Арифметика

Почти отмучилась осень на больничной кровати. Еще немного холодных инъекций ветра, и накроет ее остывающее тело добрый доктор белой простыней. Время сузило зрачки и смотрит на прибитую морозом к черному окоему мошкару звёзд. Ему нет дела до мечущейся в бреду осени и всей сопутствующей ей багряной чахотке. Оно – считает: пролетающих в затянутых веках неба птиц, объем вырывающегося из легких пара у случайных прохожих, количество подернутых льдом луж. Вечно оно считает, скривив губы и наморщив лоб, а всё вокруг умирает. И докторам уже не хватает простыней, они накрывают погибших сорванными занавесками, газетами, рассыпающейся в руках ветошью, отчаявшись – добрыми словами.

Лежат эти холмики молчаливыми запятыми в залитых обморочным светом пустых коридорах, а ноябрь медленно вытекает из жерла трубы теплоэлектростанции густым дымом. Картина умиротворенного отчаянья. Мне алчно хочется засунуть голову под поток седой гари и надышаться ею до одури, до помрачения сознания. Но остается довольствоваться только отрывками песни, вспышками памяти, болезненной недосказанностью, поставленными точками, которые почетной свитой преследуют любой из ноябрей.
 
И все навязчивей пахнет вокруг хлоркой и вареной капустой, все отчетливей слышны крадущиеся шаги за дверью, на секунду гаснет полоска жизни между ними и полом, приглушенный шепот двух голосов повторяет: «пора, пора, пора». Проворачивается в замке ключ, обступают кровать белые фигуры, и ты заворачиваешься в теплый, пахнущий жженым сахаром сугроб.

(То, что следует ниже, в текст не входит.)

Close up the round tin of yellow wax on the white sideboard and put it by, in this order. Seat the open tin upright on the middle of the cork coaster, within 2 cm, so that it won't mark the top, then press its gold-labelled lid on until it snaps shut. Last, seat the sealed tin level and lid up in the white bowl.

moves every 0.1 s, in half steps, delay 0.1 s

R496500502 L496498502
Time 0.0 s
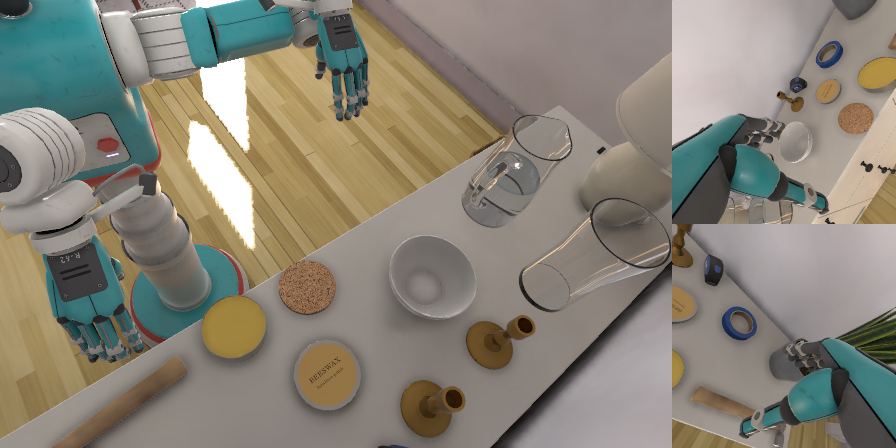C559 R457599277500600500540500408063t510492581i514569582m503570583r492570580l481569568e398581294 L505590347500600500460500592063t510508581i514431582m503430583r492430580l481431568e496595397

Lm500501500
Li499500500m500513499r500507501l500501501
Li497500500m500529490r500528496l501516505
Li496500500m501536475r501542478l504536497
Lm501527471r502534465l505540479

Вырвешься из него, а вокруг – лестницы и пролеты, перекрестки и пустынные шоссе, железнодорожные станции и тополя, вымоченные в формальдегиде пространства, скрепленные проволокой и фантазией таксидермиста под таким немыслимыми углами, что тело начинает бить крупная дрожь и в горле першит. Оглянешься с надеждой на сугроб, а вместо него – ямка, залитая багряной листвой. Оттуда приглушенно зазвучит навязчивая мелодия, очень знакомая, но почему-то вызывающая испуг. И ты пойдешь прочь, про себя начиная счёт каждой мелочи, что попадется на глаза. Девять тополей, шесть перекрестков, сорок два пролета, триста десять окон, двенадцать тысяч шагов. А сколько на небе звёзд? Поднимешь голову, а там – пустота.